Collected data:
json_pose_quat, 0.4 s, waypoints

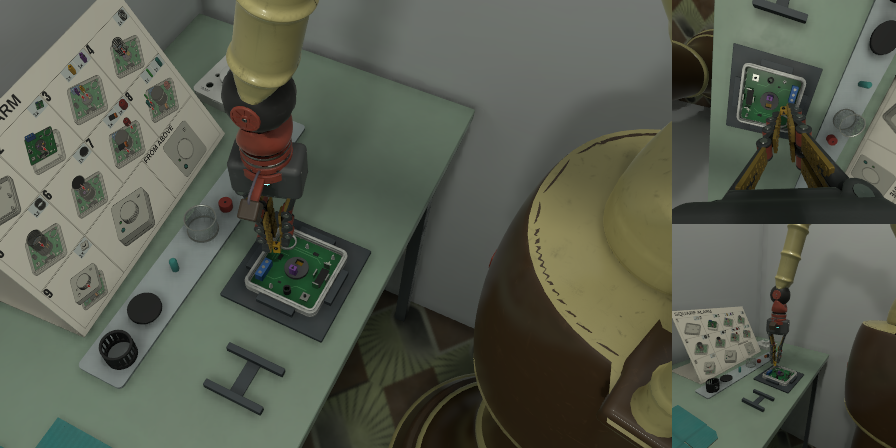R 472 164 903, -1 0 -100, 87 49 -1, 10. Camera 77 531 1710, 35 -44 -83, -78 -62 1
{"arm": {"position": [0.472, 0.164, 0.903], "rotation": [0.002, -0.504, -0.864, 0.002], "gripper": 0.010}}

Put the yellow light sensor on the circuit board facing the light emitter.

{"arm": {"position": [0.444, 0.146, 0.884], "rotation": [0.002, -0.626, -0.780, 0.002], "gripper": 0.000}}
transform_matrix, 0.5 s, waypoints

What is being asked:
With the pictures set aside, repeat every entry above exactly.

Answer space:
json_pose_quat, 0.4 s, waypoints

R 472 164 903, -1 0 -100, 87 49 -1, 10. Camera 77 531 1710, 35 -44 -83, -78 -62 1
{"arm": {"position": [0.472, 0.164, 0.903], "rotation": [0.002, -0.504, -0.864, 0.002], "gripper": 0.010}}

Put the yellow light sensor on the circuit board facing the light emitter.

{"arm": {"position": [0.444, 0.146, 0.884], "rotation": [0.002, -0.626, -0.780, 0.002], "gripper": 0.000}}
transform_matrix, 0.5 s, waypoints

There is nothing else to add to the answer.